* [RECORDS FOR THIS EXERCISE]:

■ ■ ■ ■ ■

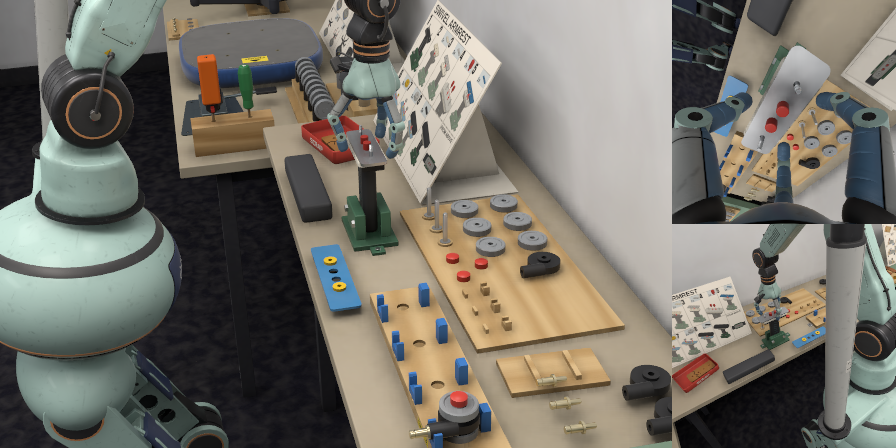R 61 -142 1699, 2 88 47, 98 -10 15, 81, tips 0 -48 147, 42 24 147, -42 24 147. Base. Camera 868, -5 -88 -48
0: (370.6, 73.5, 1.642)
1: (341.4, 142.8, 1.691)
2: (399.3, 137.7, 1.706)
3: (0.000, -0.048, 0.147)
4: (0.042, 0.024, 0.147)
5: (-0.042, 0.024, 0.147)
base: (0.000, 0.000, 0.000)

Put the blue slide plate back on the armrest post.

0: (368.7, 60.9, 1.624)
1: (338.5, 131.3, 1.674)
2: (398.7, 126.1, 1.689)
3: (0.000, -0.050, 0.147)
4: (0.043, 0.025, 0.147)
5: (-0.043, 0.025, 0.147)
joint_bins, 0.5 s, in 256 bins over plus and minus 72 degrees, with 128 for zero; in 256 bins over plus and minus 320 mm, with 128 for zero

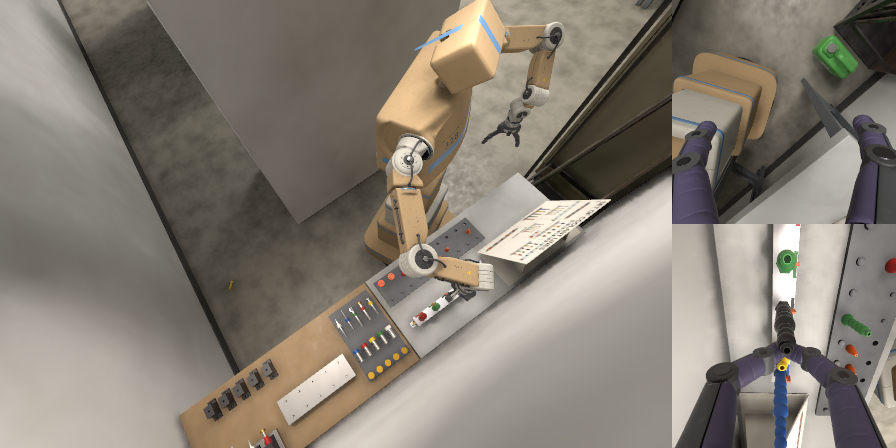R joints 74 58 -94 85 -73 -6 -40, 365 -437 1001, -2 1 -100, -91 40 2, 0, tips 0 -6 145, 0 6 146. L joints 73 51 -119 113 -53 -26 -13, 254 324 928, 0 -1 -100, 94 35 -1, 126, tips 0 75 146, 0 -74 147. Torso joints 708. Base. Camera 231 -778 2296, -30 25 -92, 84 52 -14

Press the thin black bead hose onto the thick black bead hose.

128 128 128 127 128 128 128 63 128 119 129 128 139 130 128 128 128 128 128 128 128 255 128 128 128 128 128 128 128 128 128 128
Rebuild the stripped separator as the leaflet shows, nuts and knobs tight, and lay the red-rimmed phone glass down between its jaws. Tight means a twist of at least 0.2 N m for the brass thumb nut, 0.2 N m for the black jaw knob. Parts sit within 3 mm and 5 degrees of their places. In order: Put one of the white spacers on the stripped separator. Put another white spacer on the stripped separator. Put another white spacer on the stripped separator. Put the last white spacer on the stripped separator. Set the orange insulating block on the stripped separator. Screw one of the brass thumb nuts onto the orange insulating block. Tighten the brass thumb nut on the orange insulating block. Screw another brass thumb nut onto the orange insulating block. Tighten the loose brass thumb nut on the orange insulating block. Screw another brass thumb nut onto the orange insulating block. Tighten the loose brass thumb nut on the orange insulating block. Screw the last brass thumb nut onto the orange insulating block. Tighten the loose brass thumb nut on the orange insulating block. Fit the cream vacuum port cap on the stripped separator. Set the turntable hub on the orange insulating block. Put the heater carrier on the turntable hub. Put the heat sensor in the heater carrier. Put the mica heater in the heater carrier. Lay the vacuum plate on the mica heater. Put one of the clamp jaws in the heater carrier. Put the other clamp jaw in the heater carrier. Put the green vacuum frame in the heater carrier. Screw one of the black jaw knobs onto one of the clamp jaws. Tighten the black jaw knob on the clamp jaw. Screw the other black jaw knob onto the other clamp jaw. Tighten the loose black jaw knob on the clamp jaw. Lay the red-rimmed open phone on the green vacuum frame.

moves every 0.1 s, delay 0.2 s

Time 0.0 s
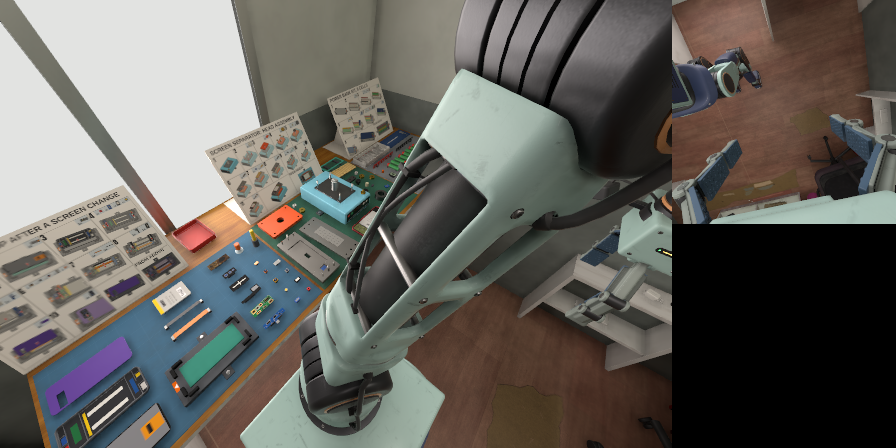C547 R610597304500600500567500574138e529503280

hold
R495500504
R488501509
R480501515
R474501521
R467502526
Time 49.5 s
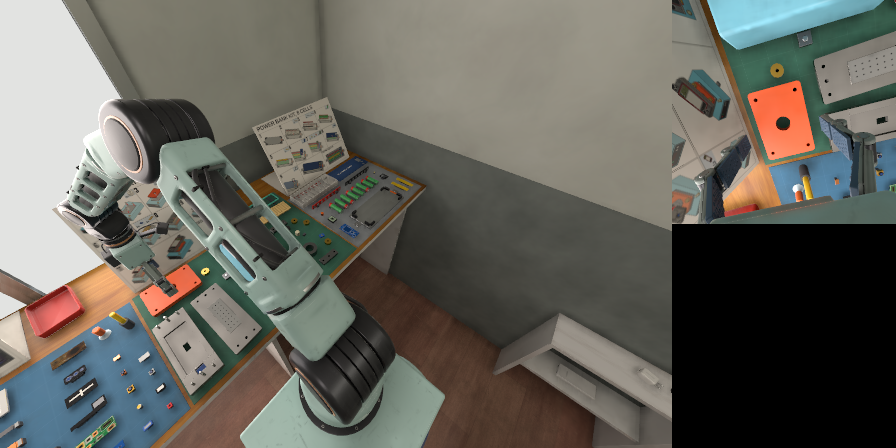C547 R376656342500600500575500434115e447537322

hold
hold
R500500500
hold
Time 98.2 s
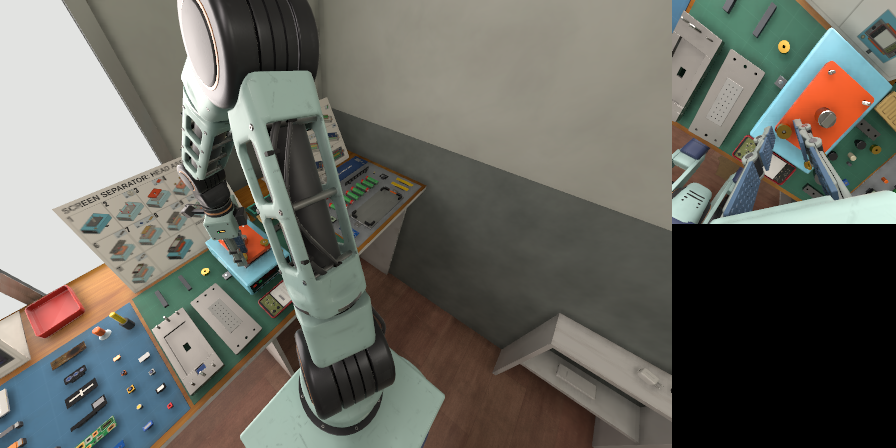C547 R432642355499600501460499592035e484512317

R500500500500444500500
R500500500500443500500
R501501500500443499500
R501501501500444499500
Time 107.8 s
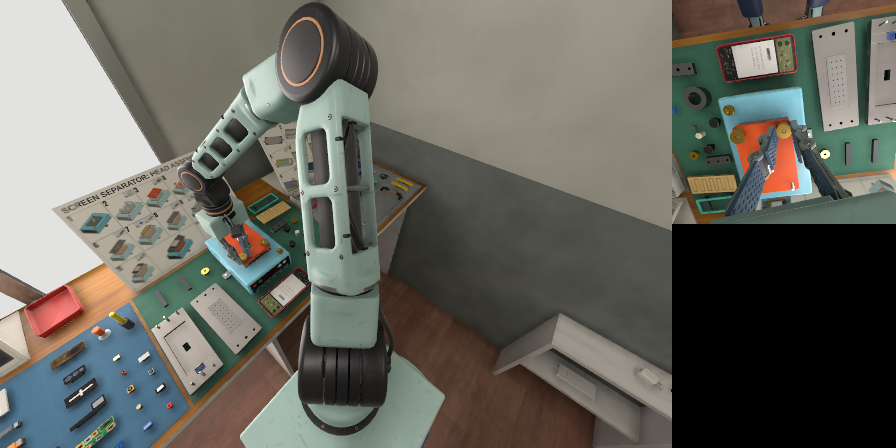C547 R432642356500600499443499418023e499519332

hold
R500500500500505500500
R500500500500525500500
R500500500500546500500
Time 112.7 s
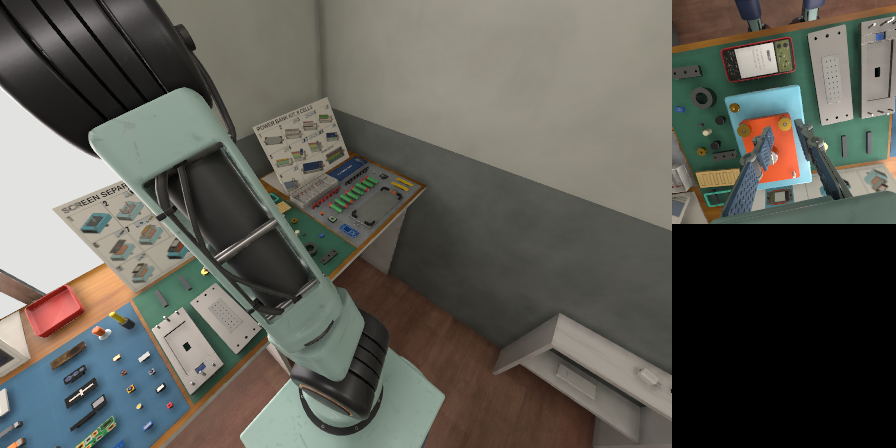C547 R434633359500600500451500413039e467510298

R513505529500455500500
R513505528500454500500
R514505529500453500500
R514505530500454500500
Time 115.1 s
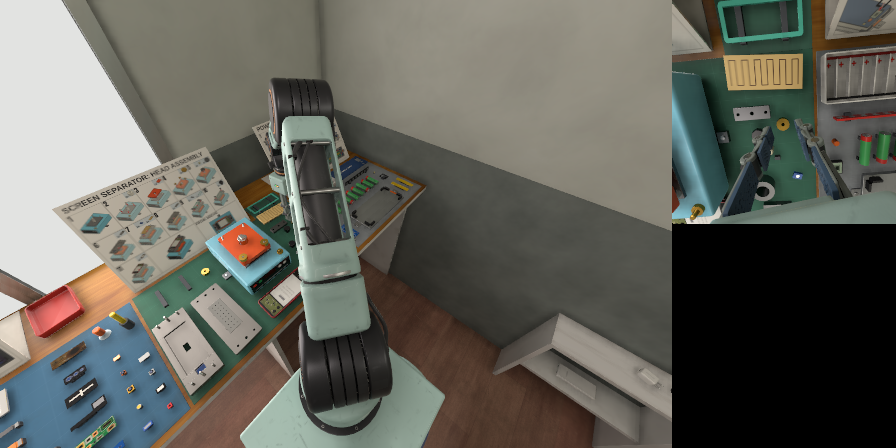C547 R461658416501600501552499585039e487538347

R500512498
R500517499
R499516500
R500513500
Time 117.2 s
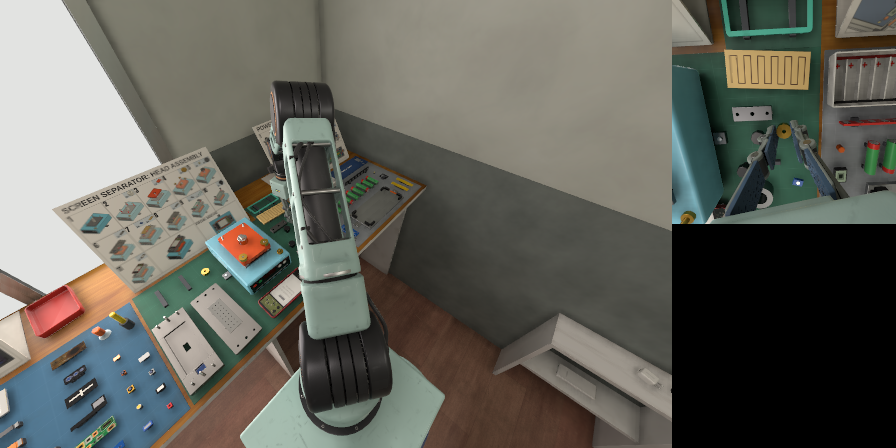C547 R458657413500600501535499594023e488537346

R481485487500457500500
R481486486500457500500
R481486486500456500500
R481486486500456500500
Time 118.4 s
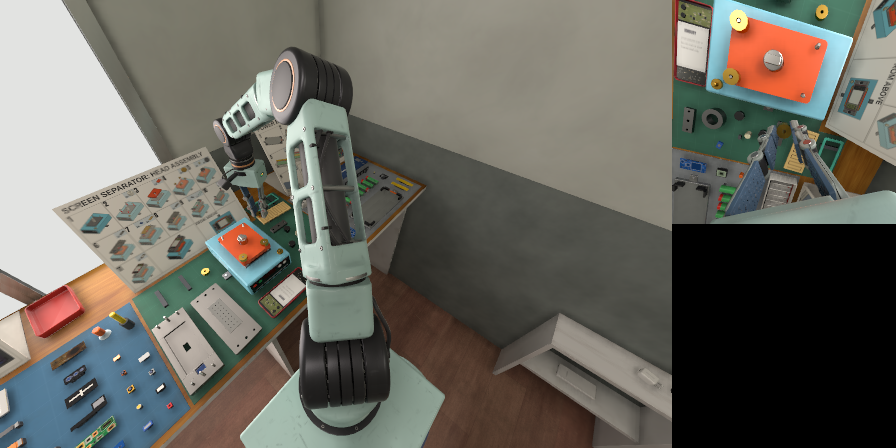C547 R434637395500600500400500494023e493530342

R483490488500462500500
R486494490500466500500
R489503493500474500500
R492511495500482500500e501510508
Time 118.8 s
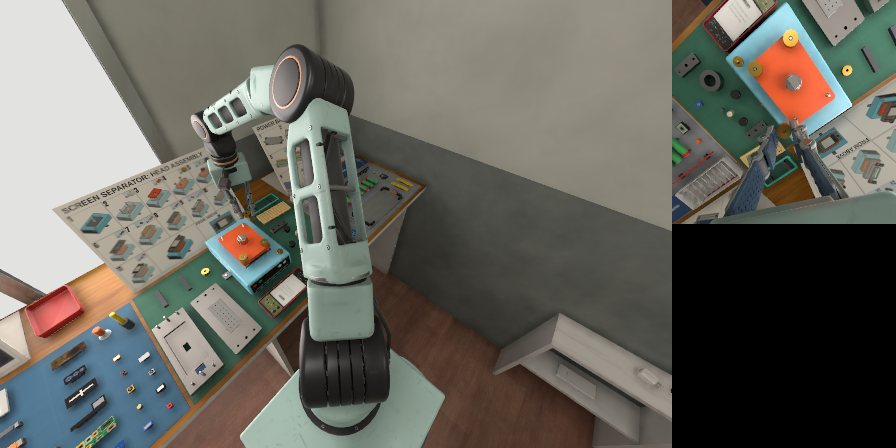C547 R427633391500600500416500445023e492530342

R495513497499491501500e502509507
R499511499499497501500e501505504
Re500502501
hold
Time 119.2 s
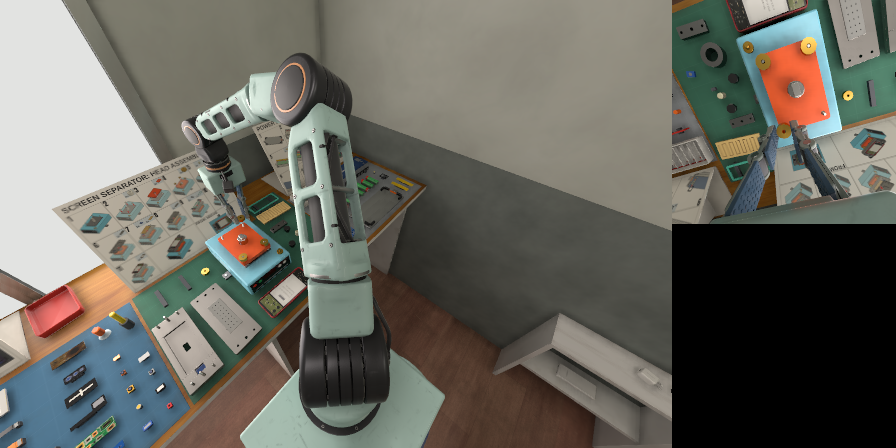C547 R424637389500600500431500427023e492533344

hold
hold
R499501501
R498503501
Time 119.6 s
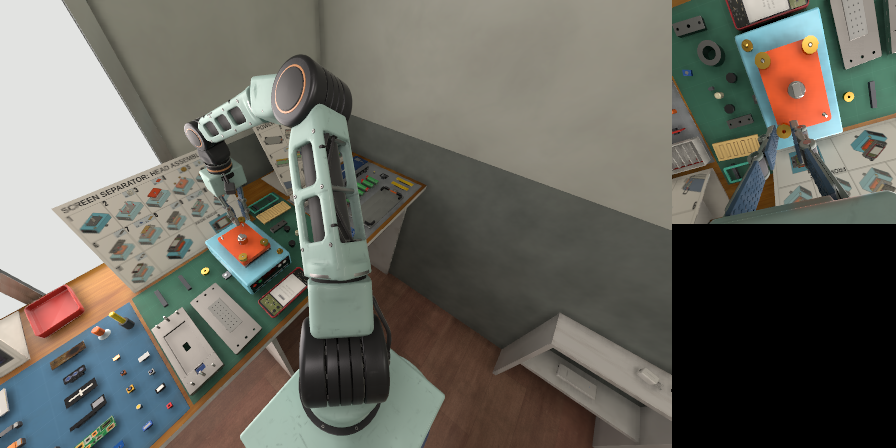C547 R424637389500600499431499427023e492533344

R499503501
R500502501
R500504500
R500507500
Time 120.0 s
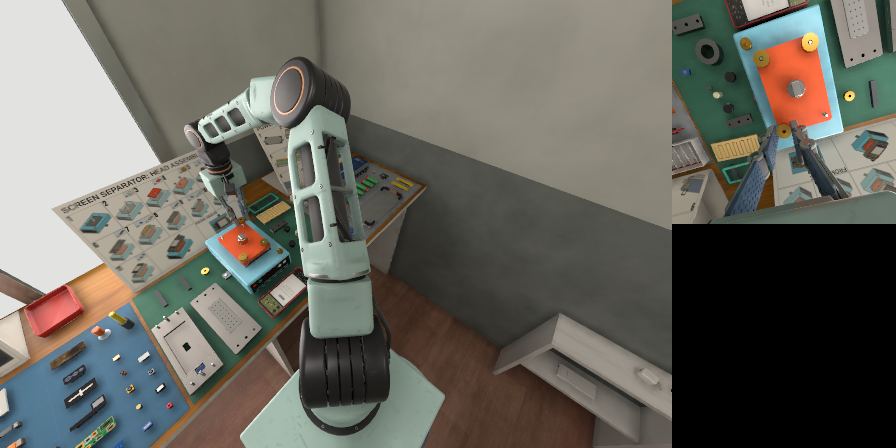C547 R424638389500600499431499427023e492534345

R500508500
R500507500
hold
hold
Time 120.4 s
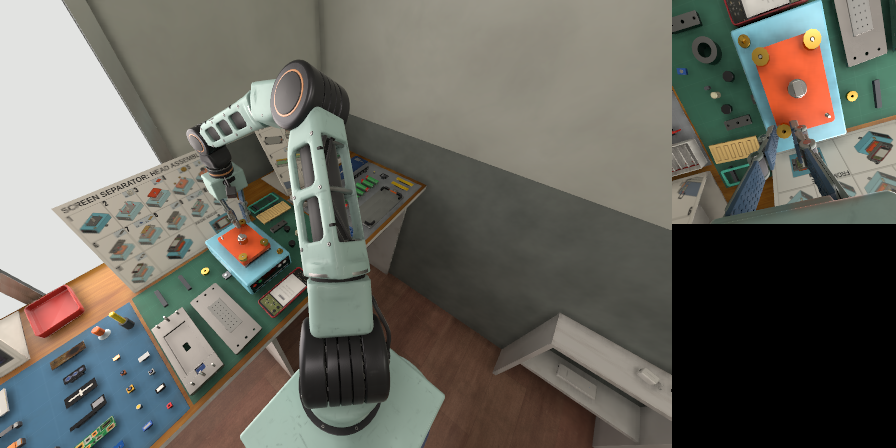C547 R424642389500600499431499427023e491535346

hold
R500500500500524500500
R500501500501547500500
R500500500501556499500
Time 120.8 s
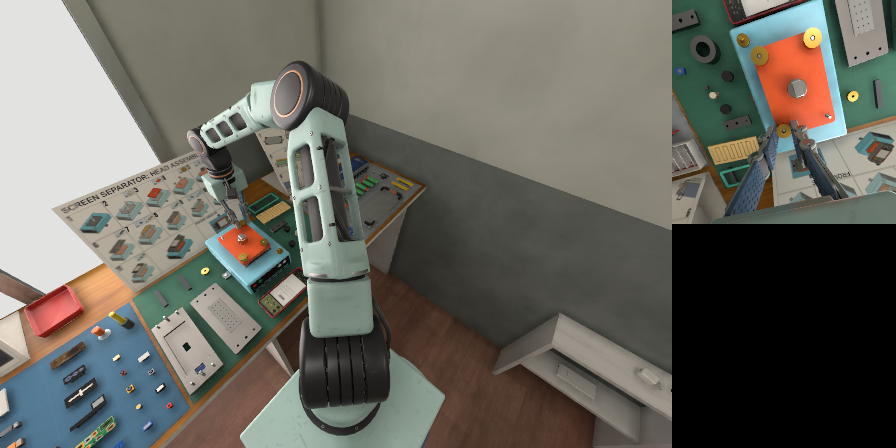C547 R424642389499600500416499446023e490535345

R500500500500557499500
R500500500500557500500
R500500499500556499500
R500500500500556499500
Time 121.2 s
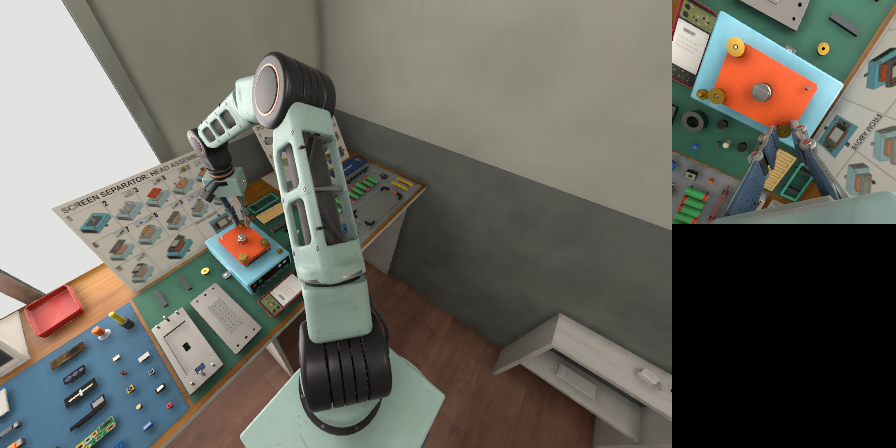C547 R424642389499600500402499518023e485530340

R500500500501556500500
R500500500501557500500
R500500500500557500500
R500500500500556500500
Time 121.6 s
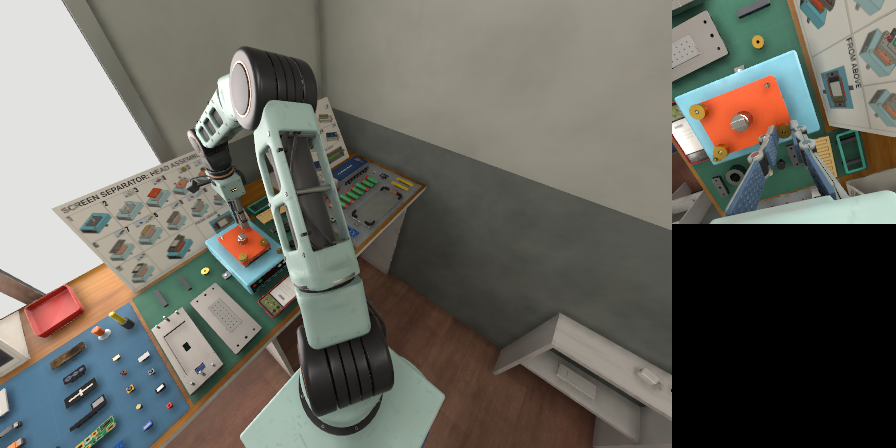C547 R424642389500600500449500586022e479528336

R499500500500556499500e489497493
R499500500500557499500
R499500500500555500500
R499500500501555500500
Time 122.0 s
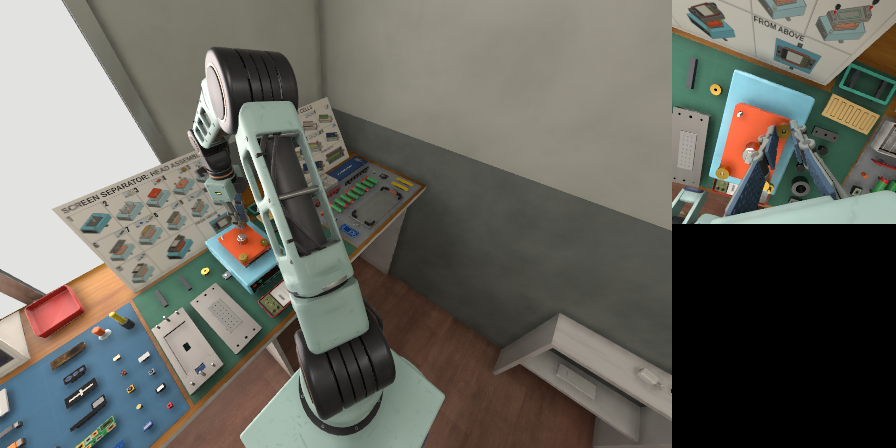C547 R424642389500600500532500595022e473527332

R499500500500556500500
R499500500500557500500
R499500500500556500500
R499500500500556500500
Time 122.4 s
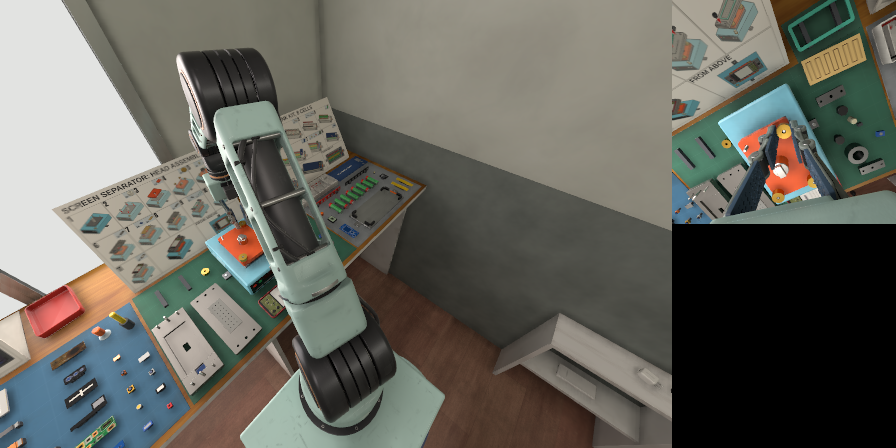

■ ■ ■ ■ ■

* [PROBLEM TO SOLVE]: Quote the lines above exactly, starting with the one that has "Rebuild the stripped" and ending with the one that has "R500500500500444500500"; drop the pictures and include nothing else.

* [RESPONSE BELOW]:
Rebuild the stripped separator as the leaflet shows, nuts and knobs tight, and lay the red-rimmed phone glass down between its jaws. Tight means a twist of at least 0.2 N m for the brass thumb nut, 0.2 N m for the black jaw knob. Parts sit within 3 mm and 5 degrees of their places. In order: Put one of the white spacers on the stripped separator. Put another white spacer on the stripped separator. Put another white spacer on the stripped separator. Put the last white spacer on the stripped separator. Set the orange insulating block on the stripped separator. Screw one of the brass thumb nuts onto the orange insulating block. Tighten the brass thumb nut on the orange insulating block. Screw another brass thumb nut onto the orange insulating block. Tighten the loose brass thumb nut on the orange insulating block. Screw another brass thumb nut onto the orange insulating block. Tighten the loose brass thumb nut on the orange insulating block. Screw the last brass thumb nut onto the orange insulating block. Tighten the loose brass thumb nut on the orange insulating block. Fit the cream vacuum port cap on the stripped separator. Set the turntable hub on the orange insulating block. Put the heater carrier on the turntable hub. Put the heat sensor in the heater carrier. Put the mica heater in the heater carrier. Lay the vacuum plate on the mica heater. Put one of the clamp jaws in the heater carrier. Put the other clamp jaw in the heater carrier. Put the green vacuum frame in the heater carrier. Screw one of the black jaw knobs onto one of the clamp jaws. Tighten the black jaw knob on the clamp jaw. Screw the other black jaw knob onto the other clamp jaw. Tighten the loose black jaw knob on the clamp jaw. Lay the red-rimmed open phone on the green vacuum frame.

moves every 0.1 s, delay 0.2 s

Time 0.0 s
C547 R610597304500600500567500574138e529503280

hold
R495500504
R488501509
R480501515
R474501521
R467502526
Time 49.5 s
C547 R376656342500600500575500434115e447537322

hold
hold
R500500500
hold
Time 98.2 s
C547 R432642355499600501460499592035e484512317

R500500500500444500500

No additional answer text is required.